Réunion du congrès des soviets le 25 octobre. Direction bolchevique, qui
préfèrerait une victoire légale, c'est-à-dire par majorité au congrès qui destituerait le
gouvernement provisoire. Cependant, Lénine et Trotski sont pour lune insurrection immédiate
et pour la défense de la révolution et du soviet. En fait, ils veulent marquer une rupture,
donner la prééminence au parti des soviets et accaparer tout le pouvoir sans coalition. Ceci
aboutit à la prise du Palais d’hiver et à l’arrestation du gouvernement provisoire par les gardes
rouges.
Le congrès des soviets est entériné malgré les contestations et le départ des
mencheviques et SR.
Conseil des commissaires des peuples formé presque exclusivement par des
bolcheviques ; Lénine est président de ce sovnarkom. Ambiguïté de la révolution d’octobre :
putsch ou révolution populaire ?
Parlement soviétique ou gouvernement bolchevique à parti unique. 200 000
militants au parti, encore méconnu dans les campagnes.

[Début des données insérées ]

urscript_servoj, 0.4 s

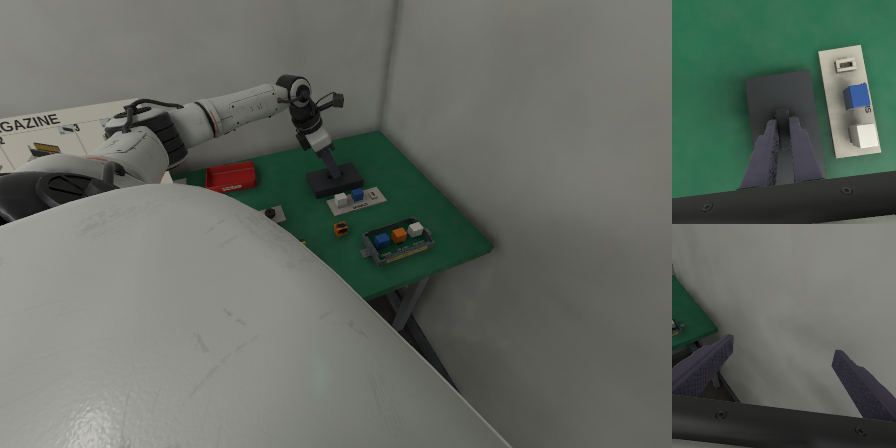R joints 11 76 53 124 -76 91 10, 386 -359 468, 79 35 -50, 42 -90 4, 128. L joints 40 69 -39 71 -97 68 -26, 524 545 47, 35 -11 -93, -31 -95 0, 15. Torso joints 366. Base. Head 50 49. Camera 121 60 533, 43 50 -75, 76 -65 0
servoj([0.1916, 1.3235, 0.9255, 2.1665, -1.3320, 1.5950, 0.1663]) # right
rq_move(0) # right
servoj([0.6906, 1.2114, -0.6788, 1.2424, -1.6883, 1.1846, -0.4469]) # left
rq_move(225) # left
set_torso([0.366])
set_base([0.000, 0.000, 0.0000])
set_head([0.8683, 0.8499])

Nouveau régime soviétique, dictature des classes populaires ; droit de vote refusé
à la population (en janvier 18, l’Assemblée Constituante élue au SU met les bolcheviques en
minorité : dissolution). En juillet 18 sont exclus du droit de vote les oisifs, les ecclésiastiques,
les bourgeois et les nobles. Le pouvoir est confisqué par les bolcheviques.

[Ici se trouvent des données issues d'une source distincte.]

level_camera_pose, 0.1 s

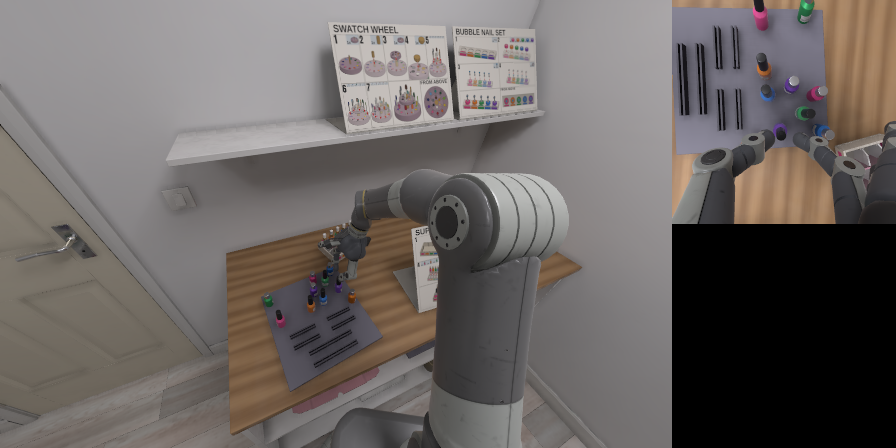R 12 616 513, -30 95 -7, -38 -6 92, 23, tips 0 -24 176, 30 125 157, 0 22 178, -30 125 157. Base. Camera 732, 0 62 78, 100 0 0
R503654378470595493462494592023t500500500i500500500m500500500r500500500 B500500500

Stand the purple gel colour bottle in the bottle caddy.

C’est un régime inédit apparu rapidement sans trop de violence. Charisme d’un
chef, rôle DU parti, poids idéologique qui contraste avec le soutien de la population ralliée sur
quelques mots d’ordre démagogique.
Les bolcheviques au pouvoir : l’expérience fondatrice de
la guerre civile
D’octobre 17 à l’automne 20, la période est très complexe et mouvementée. En
21, on peut dire qu’un certain nombre de traits sont définis : toute puissance du parti, rapports
sociaux tendus, méthodes de direction administrative empreintes de militarisme et de
violence. Quelle est la part de la conjoncture ? Quels sont les facteurs les plus profonds ?

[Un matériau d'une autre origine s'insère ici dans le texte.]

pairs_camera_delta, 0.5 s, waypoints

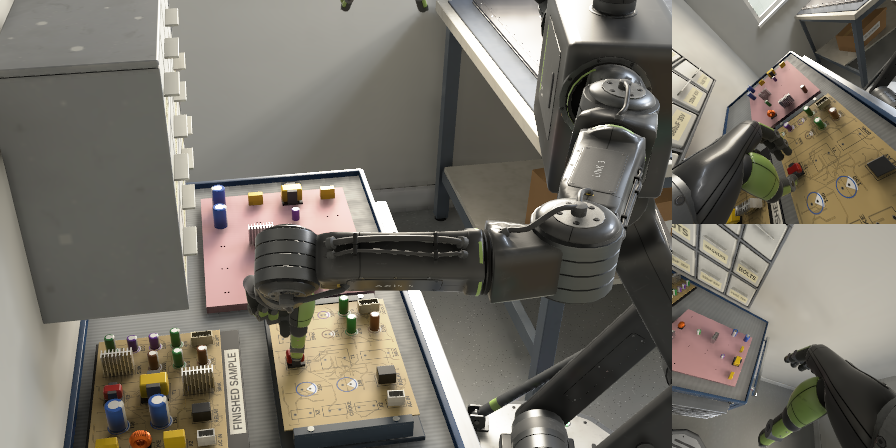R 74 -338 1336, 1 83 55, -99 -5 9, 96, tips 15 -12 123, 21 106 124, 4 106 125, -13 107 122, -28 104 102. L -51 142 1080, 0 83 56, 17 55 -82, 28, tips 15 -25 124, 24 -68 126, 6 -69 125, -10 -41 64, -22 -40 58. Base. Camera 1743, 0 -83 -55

Héritage du tsarisme, idéologie socialiste et fonctionnement du parti.
1. Les mécanismes de la violence
A. Une guerre totale
Cette guerre commence vraiment début 18. L’armée blanche se constitue à partir
de morceaux de l’ancienne armée tsariste. Fin de la guerre en mars 18, avec le traité de Brest-
Litovsk. A partir du front, les Blancs vont faire la guerre aux bolcheviques.
Au sud, les cosaques du Don sont menés par Denikine. A l’extrême orient,
création d’un gouvernement par l’amiral Koltchak. Forces anti-bolcheviques en Ukraine,
Biélorussie, Finlande, Pologne, dans les Pays Baltes. Les SR considèrent qu’ils ont la
légitimité et créent un gouvernement à Samara. Formation d’une armée, attentats contre les
bolcheviques (Fanny Kaplan en août 18 contre Lénine).
Les Alliés vont maintenir un front à l’Est : négociation avec tout le monde. L’aide
à l’armée blanche vise d’abord à maintenir un front, puis cela devient un combat contre les
bolcheviques. Aide matérielle, envoi de conseillers militaires, débarquement de quelques
soldats à Odessa. Les Tchèques, qui s’étaient rendus massivement aux Russes pour lutter
contre l’Allemagne et l’Autriche-Hongrie du côté des Français se retrouvent coincés au beau
milieu de la Sibérie, à Irkoutsk. Du coup, ils se battent contre les bolcheviques.